İlhan Cavcav sonrası dönem için umutlarım vardı. Malum, kimsenin karşısına çıkamadığı Cavcav son 10 yıldır, fevri kararlar, kısa vadeli planlar ve 90’larda yaşıyormuşçasına transfer hamleleriyle kulübü yönetti.

Son 2 sezon kulüp TFF’den 65 milyon TL aldı. Bu para meşhur kasadaki paraya eklenmekle kalmadı, kasadaki paranın bir bölümü de buharlaşıp uçtu. Cavcav da zaten sürekli bu konuda eleştirildi.

Geçiş dönemi için en uygun kişi dediğimiz Murat Cavcav başa geçtiğinde aklımdaki en büyük soru işareti gelen-giden transferlerin nasıl yapılacağıydı. Çünkü bu çalışmalar bize kulübü yönetenlerin vizyonunu ve gelecek sezondan beklentileri gösterecekti.

Yapılan ilk 2 transfere (Skuletic, N’Diaye) bakılınca ve alınan bazı oyuncuların sezon sonu gönderilmesi için uğraşılacağı düşünülünce “batı yakasında değişen bir şey yok” sözü geliyor akla.

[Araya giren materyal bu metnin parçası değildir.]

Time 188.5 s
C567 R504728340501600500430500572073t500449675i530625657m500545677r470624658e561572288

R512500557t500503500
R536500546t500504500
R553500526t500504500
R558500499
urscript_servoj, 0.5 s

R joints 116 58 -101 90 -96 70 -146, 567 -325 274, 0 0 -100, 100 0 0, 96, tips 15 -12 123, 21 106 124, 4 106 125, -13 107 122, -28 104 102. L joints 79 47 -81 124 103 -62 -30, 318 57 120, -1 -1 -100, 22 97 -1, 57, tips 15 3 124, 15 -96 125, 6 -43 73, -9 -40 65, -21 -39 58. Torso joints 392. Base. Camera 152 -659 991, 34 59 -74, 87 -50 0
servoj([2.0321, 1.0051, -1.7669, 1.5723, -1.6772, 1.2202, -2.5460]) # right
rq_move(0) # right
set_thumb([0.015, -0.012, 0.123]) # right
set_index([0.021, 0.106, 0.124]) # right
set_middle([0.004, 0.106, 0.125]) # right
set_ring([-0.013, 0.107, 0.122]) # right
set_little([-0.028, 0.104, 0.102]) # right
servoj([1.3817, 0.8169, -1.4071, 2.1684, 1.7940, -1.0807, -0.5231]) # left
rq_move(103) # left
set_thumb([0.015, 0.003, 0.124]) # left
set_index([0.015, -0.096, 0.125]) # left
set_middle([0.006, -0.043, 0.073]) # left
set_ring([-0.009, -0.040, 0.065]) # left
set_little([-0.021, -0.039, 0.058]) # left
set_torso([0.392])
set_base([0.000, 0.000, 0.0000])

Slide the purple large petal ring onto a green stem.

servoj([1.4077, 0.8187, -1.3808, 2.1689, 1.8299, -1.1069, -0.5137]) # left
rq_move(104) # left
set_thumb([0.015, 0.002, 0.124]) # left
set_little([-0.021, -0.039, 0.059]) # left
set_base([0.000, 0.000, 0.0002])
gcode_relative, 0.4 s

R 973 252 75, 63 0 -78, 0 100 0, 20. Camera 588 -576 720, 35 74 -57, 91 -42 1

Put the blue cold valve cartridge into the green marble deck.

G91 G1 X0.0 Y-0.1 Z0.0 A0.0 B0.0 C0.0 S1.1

Oysa, yıllardır söylediğimiz gibi altyapıyı işler bir hale getirip, sadece 2-3 tane “iyi” kalitede yabancı alarak az masraflı bir takım kurulabilir. Bu takımın ligde alacağı puanlar karşılığında TFF’de gelecek para (1 galibiyet 1.4 milyon tl ve beraberlik 700 bin tl) zaten giderleri karşılayacaktır. Aynı zamanda bu kazanılan puanlar taraftarın artmasında ve takımı sahiplenmesinde büyük rol oynayacaktır. Şu anda takımda oynayan oyunculara, Rantie hariç, maksimum 300 bin Euro verildiği düşünülürse, 1 galibiyetle kazanılacak 1.4 milyon TL doğrudan bir oyuncunun yıllık ücretinden daha fazladır.

Her sezon ucuz etin yahnisini yapıp maçlardan kötü sonuçlar almaya başlayınca “bu takımla bu kadar” demeyi gelenek haline getirdik o yüzden bir de az ama kaliteli etten yahni yapıp kazanılan puanlarla o rakamları karşılayıp bir taşla 2 kuş vursak çok daha iyi olmaz mı?